Retention of a high water contact angle after UV exposure indicates that the polystyrene coating remained chemically intact, as UV-induced degradation typically introduces polar groups and reduces hydrophobicity. Thus, contact angle serves as a practical proxy for surface integrity under UV aging, since loss of hydrophobicity would signal photochemical breakdown of the polymer layer.

These results demonstrate good resistance to UV-induced deterioration, highlighting the environmental stability of the DBD-generated coating and supporting its potential for light-exposed textile applications.

4. Conclusions

This study demonstrates that dielectric barrier discharge (DBD) plasma is a rapid, environmentally friendly method for generating polystyrene (PS) coatings directly on cotton textiles. Under ambient conditions and without solvents or initiators, DBD plasma successfully polymerized styrene into an amorphous PS layer that firmly adhered to cotton fibers. The resulting fabric exhibited high water repellency, with contact angles of ~135°, and demonstrated improved thermal resistance compared to cotton coated with commercial PS. The coating also retained its hydrophobicity following UV exposure, indicating strong environmental durability. These combined results confirm that plasma-induced polymerization offers significant advantages over conventional coating and polymerization approaches, particularly for porous, heat-sensitive materials. This assertion does not refer to higher polymer yield per unit energy, but rather to process advantages in terms of operating conditions, safety, and sustainability. For instance, conventional thermal or solution-based polymerization typically requires elevated temperatures (commonly 60–80 °C) for several hours, the use of chemical initiators (e.g., peroxides or azo compounds), and often organic solvents. These requirements increase energy consumption, introduce chemical residues, and necessitate post-processing steps for purification and solvent removal. In contrast, DBD plasma polymerization operates under ambient pressure and near-room-temperature conditions, does not require solvents or chemical initiators, and can be completed on time scales of minutes. These features reduce process complexity and environmental burden.

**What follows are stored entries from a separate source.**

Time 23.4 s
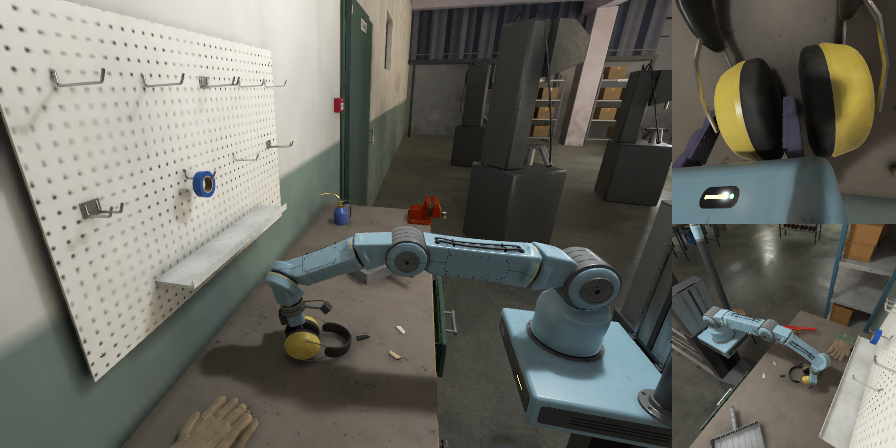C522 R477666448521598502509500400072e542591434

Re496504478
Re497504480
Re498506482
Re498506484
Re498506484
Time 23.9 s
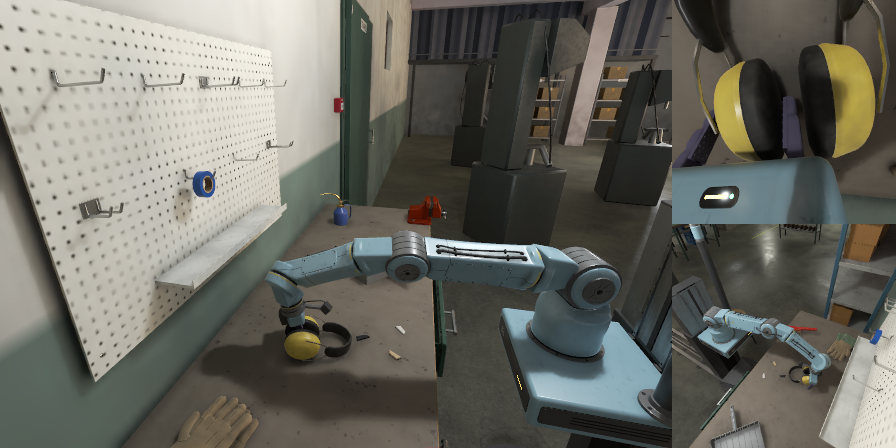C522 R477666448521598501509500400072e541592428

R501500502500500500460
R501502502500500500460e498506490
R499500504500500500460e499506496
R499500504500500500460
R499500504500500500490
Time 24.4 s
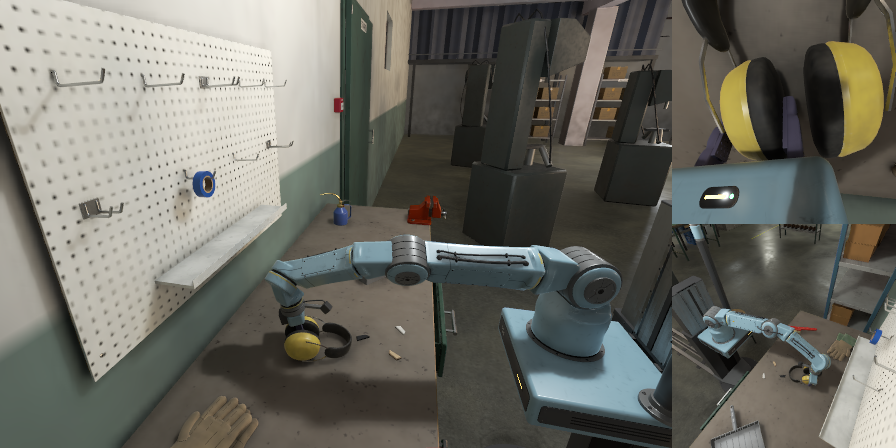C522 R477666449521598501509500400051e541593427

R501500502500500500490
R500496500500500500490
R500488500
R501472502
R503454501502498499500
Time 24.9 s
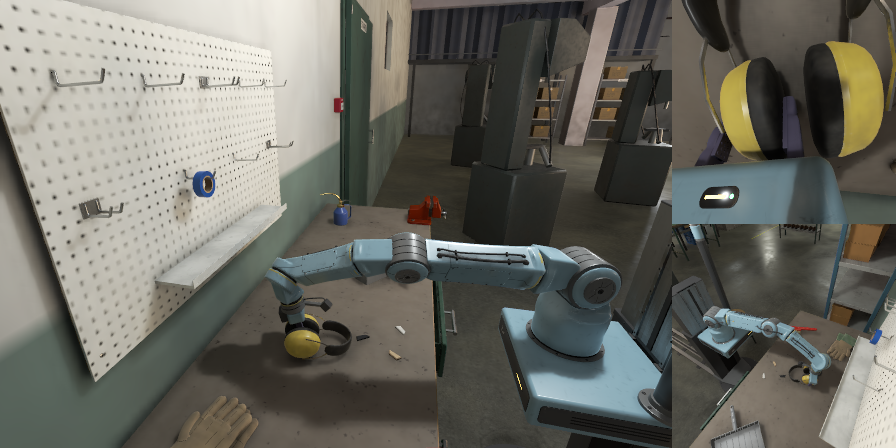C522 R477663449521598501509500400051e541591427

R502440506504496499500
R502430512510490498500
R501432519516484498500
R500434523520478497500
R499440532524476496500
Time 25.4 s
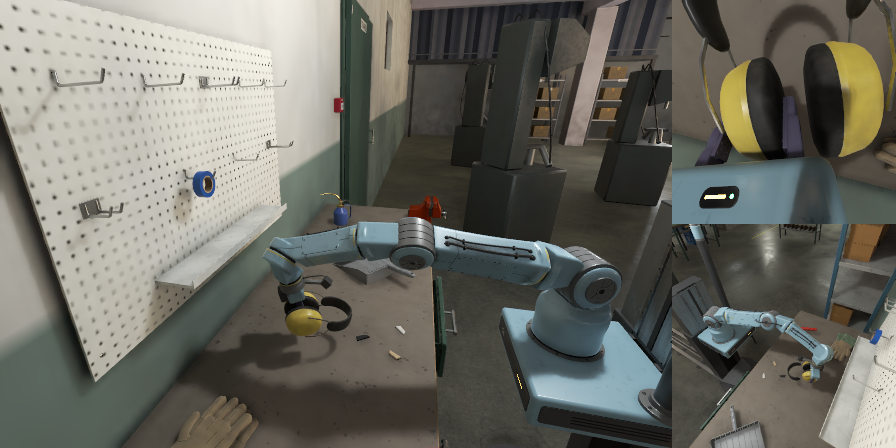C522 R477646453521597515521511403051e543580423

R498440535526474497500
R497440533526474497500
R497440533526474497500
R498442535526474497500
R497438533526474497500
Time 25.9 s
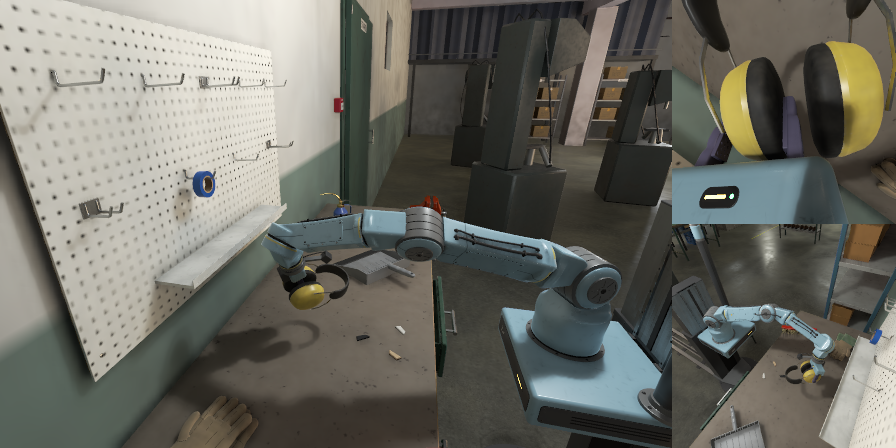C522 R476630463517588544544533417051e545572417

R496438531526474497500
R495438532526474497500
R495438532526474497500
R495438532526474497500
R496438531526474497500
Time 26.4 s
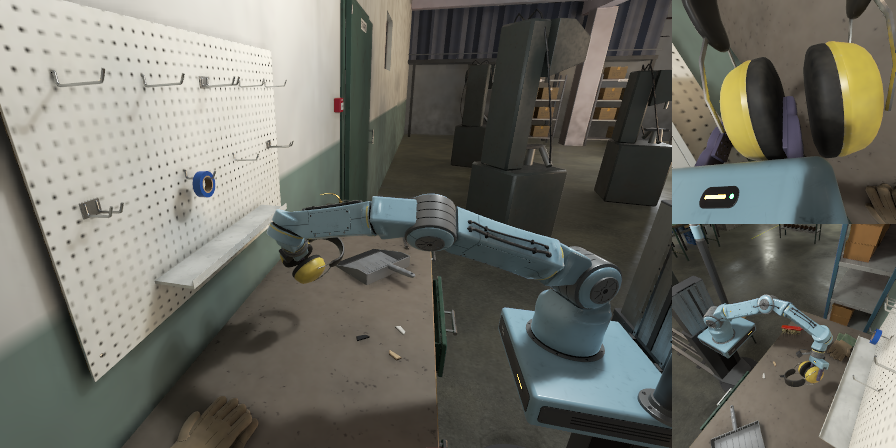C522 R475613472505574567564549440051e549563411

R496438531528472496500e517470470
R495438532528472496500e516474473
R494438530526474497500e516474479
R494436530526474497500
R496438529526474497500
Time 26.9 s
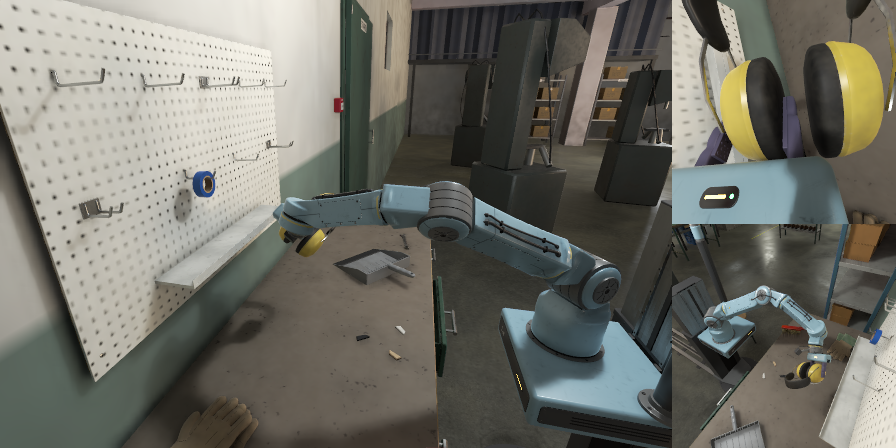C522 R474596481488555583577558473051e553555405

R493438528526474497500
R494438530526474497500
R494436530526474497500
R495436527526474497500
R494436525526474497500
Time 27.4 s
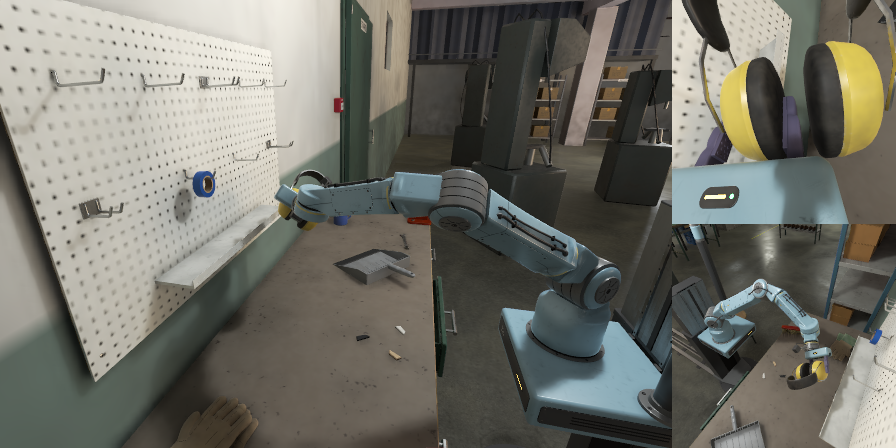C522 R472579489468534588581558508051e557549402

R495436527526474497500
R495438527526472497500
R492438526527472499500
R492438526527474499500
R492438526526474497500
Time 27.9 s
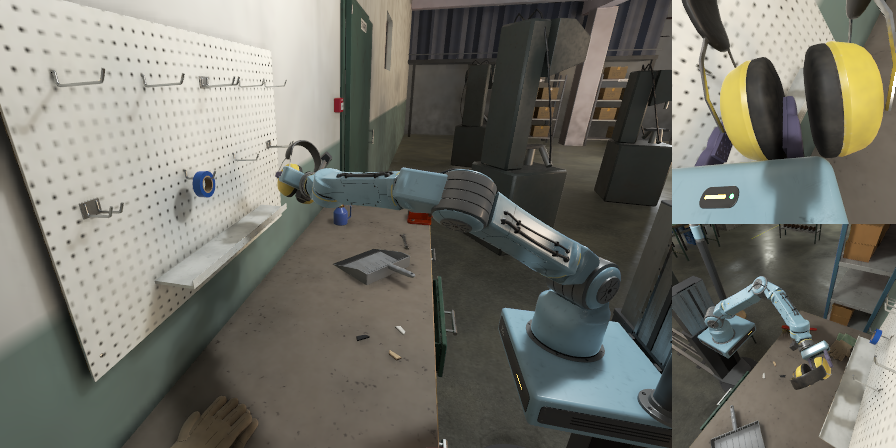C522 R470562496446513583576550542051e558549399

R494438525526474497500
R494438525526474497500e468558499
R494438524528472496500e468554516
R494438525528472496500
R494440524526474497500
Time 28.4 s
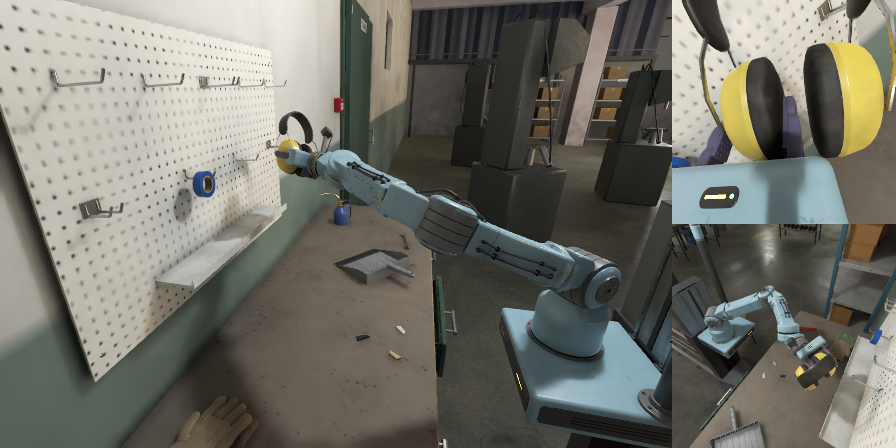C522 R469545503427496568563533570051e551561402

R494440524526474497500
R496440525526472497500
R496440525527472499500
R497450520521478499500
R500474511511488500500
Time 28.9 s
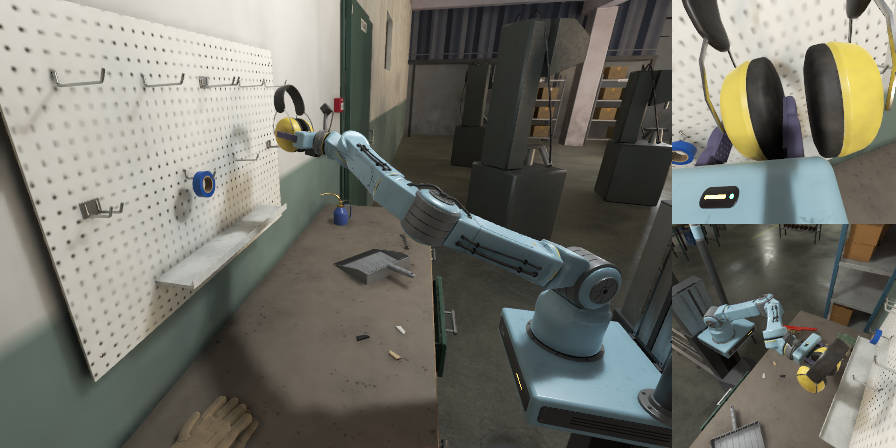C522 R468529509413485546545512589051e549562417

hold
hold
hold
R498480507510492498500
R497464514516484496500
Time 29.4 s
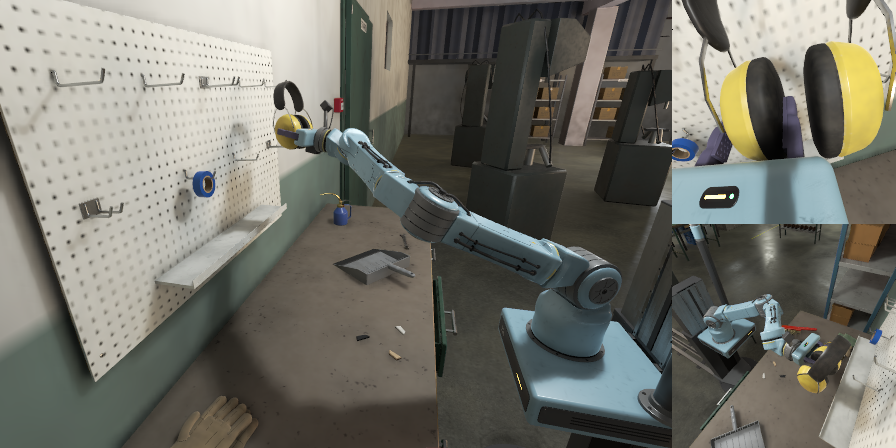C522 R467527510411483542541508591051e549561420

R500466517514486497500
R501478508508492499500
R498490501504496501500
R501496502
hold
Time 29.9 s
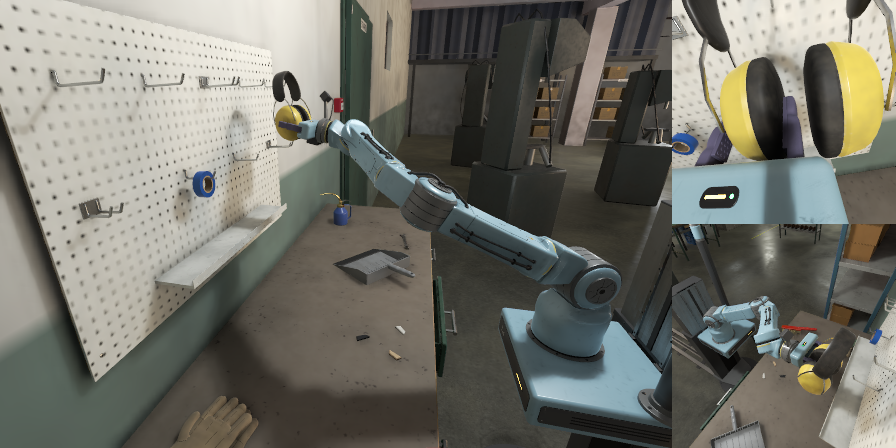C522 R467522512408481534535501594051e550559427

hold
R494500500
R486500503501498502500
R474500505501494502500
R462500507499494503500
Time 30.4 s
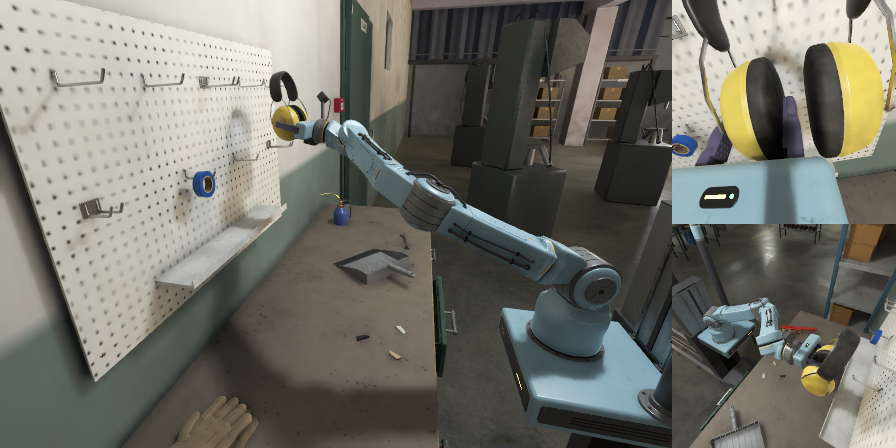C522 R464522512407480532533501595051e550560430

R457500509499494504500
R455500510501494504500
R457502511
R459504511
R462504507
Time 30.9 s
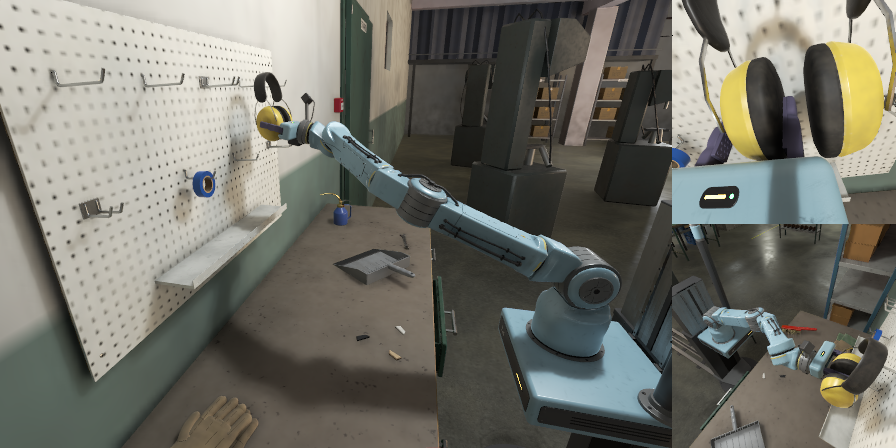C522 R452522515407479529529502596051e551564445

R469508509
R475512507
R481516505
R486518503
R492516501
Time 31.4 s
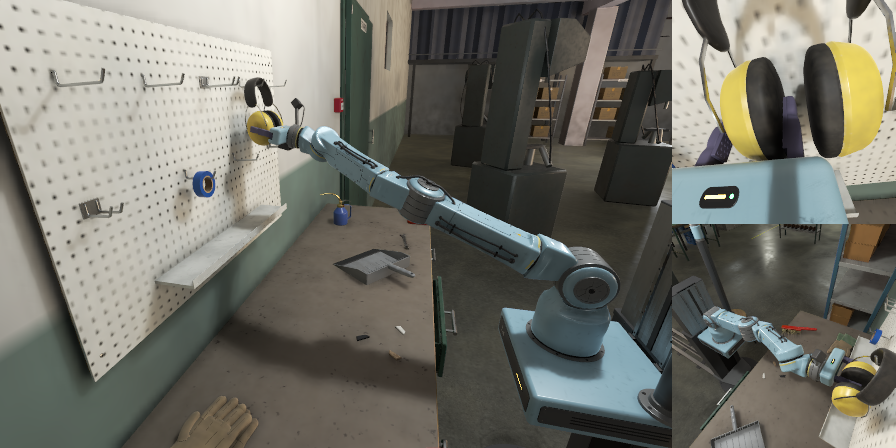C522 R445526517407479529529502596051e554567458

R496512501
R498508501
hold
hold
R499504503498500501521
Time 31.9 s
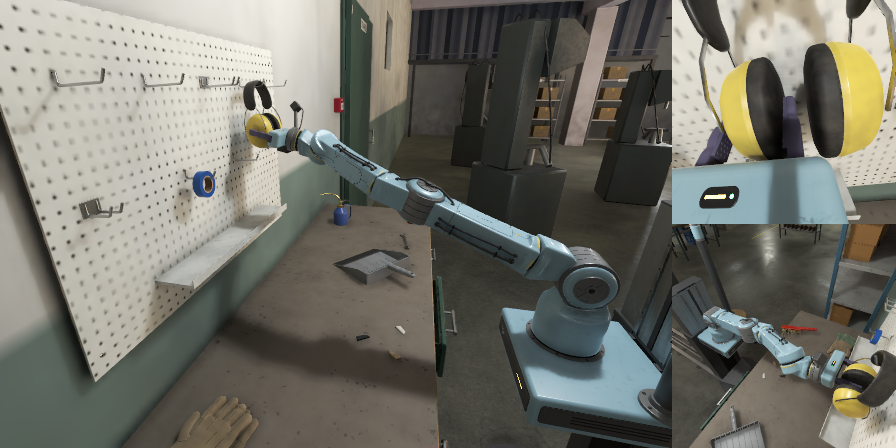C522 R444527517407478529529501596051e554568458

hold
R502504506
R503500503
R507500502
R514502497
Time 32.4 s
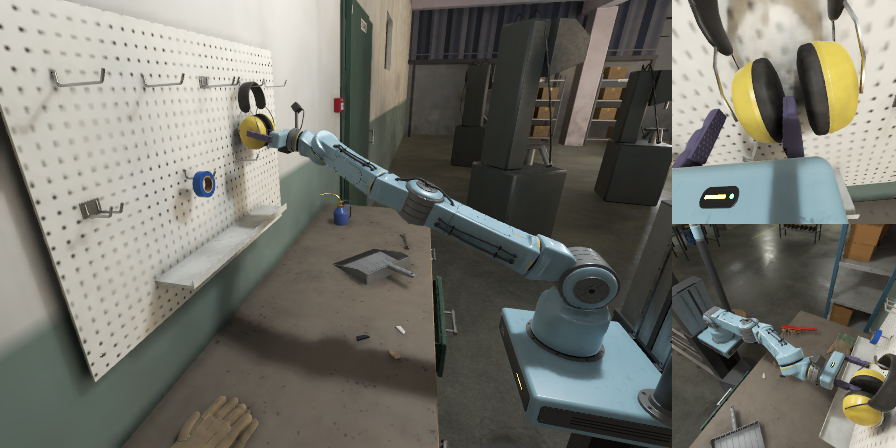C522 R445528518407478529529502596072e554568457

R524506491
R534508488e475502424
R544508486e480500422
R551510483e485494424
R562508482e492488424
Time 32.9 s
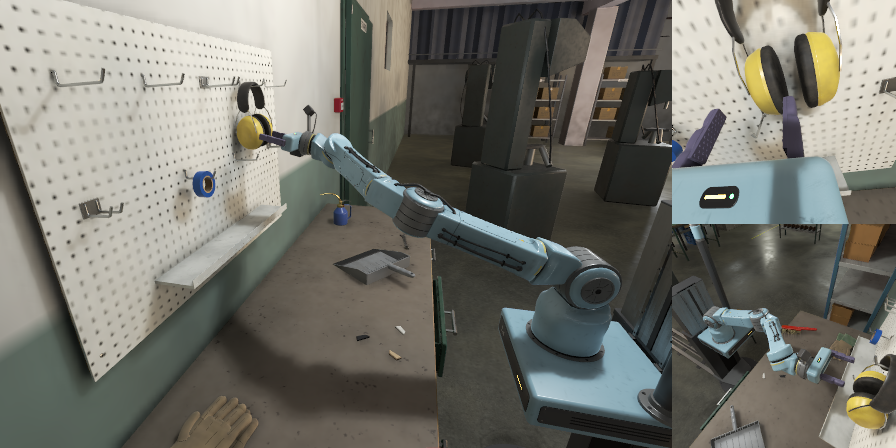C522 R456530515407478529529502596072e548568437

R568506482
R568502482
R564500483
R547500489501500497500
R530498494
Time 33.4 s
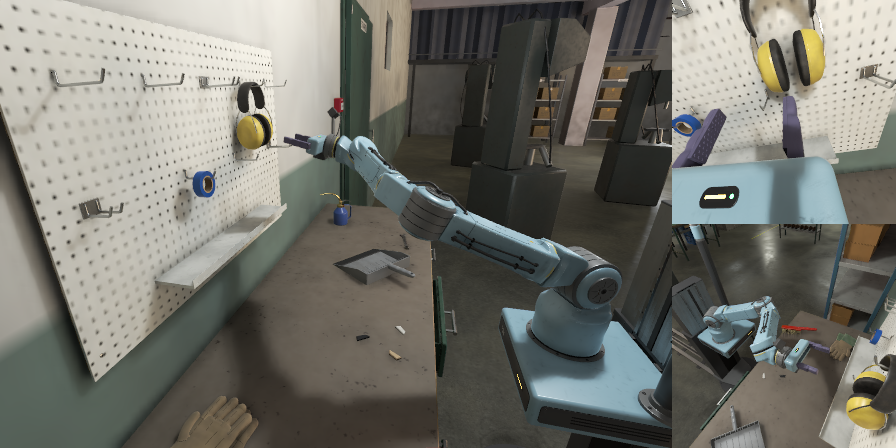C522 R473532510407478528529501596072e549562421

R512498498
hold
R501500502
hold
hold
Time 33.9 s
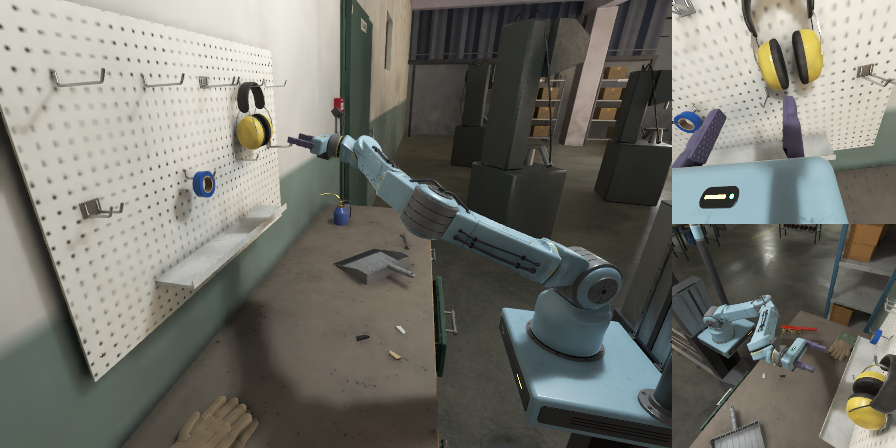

Future work should focus on evaluating long-term mechanical durability, exploring the incorporation of multifunctional crosslinking monomers (e.g., divinyl compounds) to enhance coating robustness, scaling up larger textile formats, and expanding the methodology to other monomers. Overall, DBD plasma polymerization represents a promising approach for sustainable textile finishing and the development of advanced functional fabrics.